Billy's Island and a Hard Paddle


Tall pines on Billy's Island.


Billy's Toad


Palomedes Swallowtail


Getting thick...


Bloody Pipewort!


The Pack Canoe falls behind

 

Billy's Island was named after Billy Bowlegs, the famed Seminole chief who used it as an encampment.  It looked like a good place to stretch our legs and eat some lunch.  We pulled the canoes into an old makeshift dock and had a bite to eat, watching swallowtails puddle in the mud.  We decided to take a quick hike around, just to see what kind of herps we could turn up.  The soil was quite sandy, and the vegetation thick and varied - palmetto, slash pines, oaks and cypress.

We found a few herps - a Southern Toad, several Anoles and a few Fivelined Skinks.  We would have liked to stay longer, poking around the rusted remnants of the old logging days, but we had miles of paddling ahead of us before dark.  It was time to get back in the canoes and continue on.

Leave Billy's Island behind, we passed the signs indicating the boundary for day use of the swamp - from here on in, the trail was ours.  Soon the trail marker indicated a left turn, and here things started to change.  The open clear waters of Billy's Lake were gone - now the passages were choked with vegetation, American Lotus and masses of floating Pipewort primarily.  It was open country here, with very few trees but thick with titi and buttonbush and other shrubs. The Pipewort was more than a foot thick in places, and where it wasn't growing, the American Lotus was.  Every foot forward was hard-earned with a paddle.

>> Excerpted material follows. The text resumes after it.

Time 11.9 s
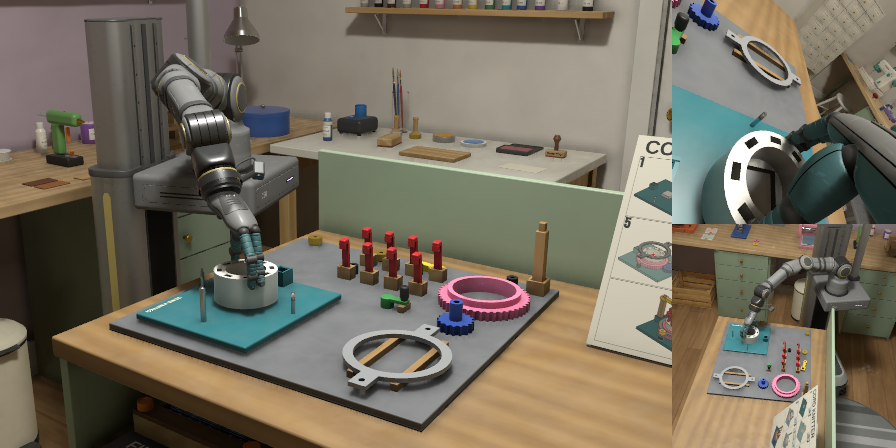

All difficulties aside, it was still a beautiful place to be, and during our rest breaks we contemplated the overwhelming amount of life present around us.  Along with the plant life, the air was filled with insects - bees, flies, dragonflies of various hues and sizes.  Underneath the water, who could know the countless billions of organisms there?  Along with the audible hum of insects were numbers of birds calling around us, but there was something missing; there were no human sounds.  No voices, no airplanes, no automobiles or lawnmowers, and most thankful of all, no cell phones!  We were truly visitors here and a small part of the overall integument.

On we paddled, forcing our way along the trail.  It wasn't quite like the delta reed-bed scenes in African Queen, with Humphrey Bogart towing the boat, Katherine Hepburn, and uncounted leaches through the muck and mire, but it was difficult enough for us to wonder when it would get easier.  Usually, the park people send a jon boat with an outboard up the trails now and again to chop the channel clear, but it didn't look like they had been up this trail for a while.  Speak of the devil - we heard an outboard motor, and soon spotted a small skiff with some park employees on board, coming down the trail towards us.  If we had waited another hour, they would have chopped a nice path through for us. 

Gradually, more and more trees crowded in ahead of us, and soon they closed in around and over us.  The trail channel narrowed, and the choking vegetation gradually thinned away to reveal water the color of ice tea.  We had moved on to another phase of our journey.